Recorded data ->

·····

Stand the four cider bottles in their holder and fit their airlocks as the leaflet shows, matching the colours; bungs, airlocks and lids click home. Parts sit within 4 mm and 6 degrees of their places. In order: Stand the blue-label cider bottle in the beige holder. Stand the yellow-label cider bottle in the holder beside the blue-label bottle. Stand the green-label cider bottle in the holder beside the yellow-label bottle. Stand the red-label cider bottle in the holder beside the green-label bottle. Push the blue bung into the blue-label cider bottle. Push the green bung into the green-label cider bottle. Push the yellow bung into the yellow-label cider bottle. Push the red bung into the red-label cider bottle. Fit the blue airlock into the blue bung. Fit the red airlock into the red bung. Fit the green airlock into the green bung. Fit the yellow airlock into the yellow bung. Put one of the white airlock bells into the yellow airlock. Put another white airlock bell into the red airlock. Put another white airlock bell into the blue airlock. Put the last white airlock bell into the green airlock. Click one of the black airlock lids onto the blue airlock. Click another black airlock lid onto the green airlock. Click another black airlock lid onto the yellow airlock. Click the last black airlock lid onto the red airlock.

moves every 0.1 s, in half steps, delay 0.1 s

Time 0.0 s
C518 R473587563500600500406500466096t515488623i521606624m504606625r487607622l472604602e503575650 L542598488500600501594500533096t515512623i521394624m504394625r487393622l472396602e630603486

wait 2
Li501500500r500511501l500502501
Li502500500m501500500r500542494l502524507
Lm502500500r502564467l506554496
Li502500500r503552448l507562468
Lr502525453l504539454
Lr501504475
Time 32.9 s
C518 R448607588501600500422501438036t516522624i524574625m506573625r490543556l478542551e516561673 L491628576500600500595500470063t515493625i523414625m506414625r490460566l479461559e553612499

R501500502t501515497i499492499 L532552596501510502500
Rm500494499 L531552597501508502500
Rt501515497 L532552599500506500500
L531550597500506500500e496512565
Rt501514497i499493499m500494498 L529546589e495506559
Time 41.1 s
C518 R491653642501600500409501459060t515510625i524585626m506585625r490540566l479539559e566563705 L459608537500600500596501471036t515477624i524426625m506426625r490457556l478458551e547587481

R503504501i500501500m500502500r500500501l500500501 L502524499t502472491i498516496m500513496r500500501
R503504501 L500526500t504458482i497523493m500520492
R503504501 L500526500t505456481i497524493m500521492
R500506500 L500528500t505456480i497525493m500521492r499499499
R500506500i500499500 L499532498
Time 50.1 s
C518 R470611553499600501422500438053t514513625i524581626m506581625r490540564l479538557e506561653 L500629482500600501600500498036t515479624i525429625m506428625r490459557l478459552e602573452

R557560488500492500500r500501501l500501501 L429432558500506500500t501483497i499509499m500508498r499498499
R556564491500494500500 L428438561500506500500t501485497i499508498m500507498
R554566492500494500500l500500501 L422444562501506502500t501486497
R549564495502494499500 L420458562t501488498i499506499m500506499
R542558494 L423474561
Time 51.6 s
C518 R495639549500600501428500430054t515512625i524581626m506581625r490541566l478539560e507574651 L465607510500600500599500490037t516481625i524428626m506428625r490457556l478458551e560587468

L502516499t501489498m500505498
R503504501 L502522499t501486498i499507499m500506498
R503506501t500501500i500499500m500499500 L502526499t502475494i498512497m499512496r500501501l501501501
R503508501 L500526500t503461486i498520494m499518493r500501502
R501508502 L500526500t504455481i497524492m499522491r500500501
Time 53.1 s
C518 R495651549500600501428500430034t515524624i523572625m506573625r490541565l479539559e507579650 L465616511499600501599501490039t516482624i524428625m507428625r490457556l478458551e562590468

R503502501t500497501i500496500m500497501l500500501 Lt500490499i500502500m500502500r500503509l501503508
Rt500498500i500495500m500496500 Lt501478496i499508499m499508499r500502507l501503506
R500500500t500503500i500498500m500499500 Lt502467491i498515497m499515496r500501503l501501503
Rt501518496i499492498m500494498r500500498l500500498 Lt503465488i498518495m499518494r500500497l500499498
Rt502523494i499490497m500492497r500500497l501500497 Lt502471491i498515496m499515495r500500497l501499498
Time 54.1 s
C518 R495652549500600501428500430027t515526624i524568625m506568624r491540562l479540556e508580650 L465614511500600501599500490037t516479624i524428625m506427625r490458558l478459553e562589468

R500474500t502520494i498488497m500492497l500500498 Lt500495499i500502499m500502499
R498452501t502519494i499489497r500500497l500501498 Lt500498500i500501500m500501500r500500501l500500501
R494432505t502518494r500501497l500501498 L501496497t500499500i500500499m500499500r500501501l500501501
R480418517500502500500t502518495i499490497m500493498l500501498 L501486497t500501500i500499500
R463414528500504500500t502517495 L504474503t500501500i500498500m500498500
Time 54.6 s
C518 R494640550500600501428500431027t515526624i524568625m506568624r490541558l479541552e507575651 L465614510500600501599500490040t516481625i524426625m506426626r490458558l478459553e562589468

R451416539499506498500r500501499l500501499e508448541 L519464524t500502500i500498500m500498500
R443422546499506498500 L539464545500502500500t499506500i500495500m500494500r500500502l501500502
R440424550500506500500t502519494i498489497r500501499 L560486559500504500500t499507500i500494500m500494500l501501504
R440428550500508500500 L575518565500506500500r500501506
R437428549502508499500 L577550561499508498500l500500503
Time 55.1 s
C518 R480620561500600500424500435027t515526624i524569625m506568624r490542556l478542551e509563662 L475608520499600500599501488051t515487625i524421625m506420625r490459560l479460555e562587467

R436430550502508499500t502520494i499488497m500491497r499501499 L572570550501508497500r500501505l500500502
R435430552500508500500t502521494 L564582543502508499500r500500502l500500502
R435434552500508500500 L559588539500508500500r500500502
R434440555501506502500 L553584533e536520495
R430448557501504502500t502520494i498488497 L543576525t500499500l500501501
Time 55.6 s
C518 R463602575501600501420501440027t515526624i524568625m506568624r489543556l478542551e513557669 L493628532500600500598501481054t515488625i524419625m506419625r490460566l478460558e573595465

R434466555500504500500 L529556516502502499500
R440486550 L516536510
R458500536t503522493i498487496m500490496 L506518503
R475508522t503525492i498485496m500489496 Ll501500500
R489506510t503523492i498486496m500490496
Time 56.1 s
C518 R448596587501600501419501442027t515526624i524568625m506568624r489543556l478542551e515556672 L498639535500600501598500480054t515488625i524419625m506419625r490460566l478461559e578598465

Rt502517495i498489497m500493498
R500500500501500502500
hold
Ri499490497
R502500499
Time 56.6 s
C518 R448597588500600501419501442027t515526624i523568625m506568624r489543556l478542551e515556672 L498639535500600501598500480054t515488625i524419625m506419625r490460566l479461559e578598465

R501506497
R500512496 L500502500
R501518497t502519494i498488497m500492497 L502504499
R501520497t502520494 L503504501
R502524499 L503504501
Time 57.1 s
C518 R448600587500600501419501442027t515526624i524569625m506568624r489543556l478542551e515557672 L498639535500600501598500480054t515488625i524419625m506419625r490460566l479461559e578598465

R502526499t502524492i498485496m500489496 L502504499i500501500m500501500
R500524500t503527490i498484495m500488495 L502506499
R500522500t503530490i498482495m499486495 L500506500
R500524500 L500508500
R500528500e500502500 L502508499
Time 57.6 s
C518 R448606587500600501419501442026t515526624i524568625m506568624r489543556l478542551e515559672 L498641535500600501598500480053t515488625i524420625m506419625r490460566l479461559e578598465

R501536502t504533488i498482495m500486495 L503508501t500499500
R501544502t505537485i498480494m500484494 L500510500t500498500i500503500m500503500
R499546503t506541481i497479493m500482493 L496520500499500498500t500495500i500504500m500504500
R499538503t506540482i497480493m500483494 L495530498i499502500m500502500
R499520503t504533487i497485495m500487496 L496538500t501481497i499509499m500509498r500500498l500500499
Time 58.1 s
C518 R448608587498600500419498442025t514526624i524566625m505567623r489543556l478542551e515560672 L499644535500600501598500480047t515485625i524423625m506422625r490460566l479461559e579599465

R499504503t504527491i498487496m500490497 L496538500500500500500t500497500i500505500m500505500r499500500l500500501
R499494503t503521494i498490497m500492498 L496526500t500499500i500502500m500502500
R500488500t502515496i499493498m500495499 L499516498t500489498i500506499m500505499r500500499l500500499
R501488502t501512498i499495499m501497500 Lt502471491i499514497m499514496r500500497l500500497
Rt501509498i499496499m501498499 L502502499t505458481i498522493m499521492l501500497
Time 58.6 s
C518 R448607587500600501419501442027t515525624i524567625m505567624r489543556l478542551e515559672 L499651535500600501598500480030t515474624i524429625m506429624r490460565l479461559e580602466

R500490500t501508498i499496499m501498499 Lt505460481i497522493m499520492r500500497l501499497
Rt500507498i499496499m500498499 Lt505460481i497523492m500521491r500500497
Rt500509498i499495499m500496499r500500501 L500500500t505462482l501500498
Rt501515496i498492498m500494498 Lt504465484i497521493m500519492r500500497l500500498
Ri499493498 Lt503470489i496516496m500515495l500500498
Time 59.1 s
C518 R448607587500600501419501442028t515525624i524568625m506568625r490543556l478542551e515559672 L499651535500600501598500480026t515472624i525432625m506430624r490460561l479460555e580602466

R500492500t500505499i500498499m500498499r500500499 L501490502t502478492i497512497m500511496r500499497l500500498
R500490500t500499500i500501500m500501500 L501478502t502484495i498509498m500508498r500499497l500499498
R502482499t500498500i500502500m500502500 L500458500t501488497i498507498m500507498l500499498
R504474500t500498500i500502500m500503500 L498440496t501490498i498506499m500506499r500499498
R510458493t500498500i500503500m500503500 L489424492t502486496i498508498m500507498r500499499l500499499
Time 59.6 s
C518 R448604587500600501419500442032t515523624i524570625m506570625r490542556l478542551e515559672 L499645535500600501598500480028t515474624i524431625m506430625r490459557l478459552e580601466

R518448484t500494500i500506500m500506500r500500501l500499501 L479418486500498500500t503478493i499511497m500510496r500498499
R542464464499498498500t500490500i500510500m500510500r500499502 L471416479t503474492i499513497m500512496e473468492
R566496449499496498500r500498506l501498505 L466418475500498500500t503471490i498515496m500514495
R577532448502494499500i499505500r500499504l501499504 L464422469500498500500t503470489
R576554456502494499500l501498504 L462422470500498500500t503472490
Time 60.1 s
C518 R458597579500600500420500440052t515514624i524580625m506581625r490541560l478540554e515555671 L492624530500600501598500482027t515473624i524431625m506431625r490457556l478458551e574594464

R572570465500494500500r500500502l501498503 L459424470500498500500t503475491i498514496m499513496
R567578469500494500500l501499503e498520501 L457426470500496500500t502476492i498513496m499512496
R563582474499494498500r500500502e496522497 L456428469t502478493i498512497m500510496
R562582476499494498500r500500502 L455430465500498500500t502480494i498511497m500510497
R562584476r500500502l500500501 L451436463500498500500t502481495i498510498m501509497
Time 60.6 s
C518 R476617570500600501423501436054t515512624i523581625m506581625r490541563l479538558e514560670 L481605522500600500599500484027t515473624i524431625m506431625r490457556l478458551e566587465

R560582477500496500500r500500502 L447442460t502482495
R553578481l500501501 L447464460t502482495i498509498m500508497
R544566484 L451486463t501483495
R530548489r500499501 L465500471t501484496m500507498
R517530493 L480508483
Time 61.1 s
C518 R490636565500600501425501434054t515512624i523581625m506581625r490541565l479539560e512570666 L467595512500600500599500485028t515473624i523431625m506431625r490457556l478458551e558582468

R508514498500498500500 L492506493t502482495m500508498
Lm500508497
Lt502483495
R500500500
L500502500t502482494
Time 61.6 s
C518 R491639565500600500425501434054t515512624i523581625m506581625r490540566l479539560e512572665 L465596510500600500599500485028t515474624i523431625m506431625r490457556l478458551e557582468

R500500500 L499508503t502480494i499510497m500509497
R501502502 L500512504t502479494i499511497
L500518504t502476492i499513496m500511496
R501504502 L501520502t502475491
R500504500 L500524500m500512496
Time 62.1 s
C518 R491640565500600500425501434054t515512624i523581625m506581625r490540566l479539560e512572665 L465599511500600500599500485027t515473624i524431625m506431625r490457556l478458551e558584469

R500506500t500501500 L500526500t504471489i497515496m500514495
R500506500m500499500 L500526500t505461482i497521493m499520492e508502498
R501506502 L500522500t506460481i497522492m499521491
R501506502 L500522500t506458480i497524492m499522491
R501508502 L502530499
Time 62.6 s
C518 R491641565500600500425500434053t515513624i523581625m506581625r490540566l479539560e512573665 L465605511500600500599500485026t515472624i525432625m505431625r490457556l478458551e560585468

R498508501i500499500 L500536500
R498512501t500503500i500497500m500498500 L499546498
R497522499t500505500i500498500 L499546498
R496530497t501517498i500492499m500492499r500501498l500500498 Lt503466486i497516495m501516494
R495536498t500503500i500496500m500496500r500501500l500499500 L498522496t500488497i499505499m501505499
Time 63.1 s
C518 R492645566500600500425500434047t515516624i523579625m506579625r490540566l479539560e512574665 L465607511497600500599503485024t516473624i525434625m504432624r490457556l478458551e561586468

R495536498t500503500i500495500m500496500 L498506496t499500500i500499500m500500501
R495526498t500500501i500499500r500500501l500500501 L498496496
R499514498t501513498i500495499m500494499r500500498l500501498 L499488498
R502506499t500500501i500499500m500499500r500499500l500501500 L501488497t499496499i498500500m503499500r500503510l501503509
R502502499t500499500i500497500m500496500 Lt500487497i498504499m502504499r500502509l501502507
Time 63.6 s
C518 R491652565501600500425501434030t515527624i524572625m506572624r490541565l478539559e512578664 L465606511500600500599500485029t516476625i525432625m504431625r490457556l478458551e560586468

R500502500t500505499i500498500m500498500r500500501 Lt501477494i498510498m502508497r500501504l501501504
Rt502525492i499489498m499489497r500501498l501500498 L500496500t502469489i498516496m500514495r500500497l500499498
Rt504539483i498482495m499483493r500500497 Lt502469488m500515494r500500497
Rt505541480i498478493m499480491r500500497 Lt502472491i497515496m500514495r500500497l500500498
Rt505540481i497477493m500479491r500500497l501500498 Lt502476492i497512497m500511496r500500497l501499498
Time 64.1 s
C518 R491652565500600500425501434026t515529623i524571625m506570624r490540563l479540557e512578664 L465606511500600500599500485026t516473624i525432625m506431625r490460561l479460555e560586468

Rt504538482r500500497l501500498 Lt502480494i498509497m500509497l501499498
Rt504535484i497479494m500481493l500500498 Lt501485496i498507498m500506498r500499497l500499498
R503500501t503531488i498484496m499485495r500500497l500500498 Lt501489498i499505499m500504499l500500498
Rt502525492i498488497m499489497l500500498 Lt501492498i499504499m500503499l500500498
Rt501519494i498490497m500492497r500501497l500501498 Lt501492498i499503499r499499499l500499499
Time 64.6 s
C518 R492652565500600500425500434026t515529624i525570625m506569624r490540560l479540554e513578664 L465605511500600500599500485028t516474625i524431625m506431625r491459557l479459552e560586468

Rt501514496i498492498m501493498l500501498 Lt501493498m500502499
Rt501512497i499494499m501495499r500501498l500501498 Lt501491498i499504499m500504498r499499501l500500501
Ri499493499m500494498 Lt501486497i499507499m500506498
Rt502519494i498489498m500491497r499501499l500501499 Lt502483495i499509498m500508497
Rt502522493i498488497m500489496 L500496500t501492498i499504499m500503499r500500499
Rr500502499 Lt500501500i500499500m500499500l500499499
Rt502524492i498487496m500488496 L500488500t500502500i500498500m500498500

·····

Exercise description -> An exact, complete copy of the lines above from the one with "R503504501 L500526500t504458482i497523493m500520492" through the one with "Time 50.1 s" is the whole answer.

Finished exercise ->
R503504501 L500526500t504458482i497523493m500520492
R503504501 L500526500t505456481i497524493m500521492
R500506500 L500528500t505456480i497525493m500521492r499499499
R500506500i500499500 L499532498
Time 50.1 s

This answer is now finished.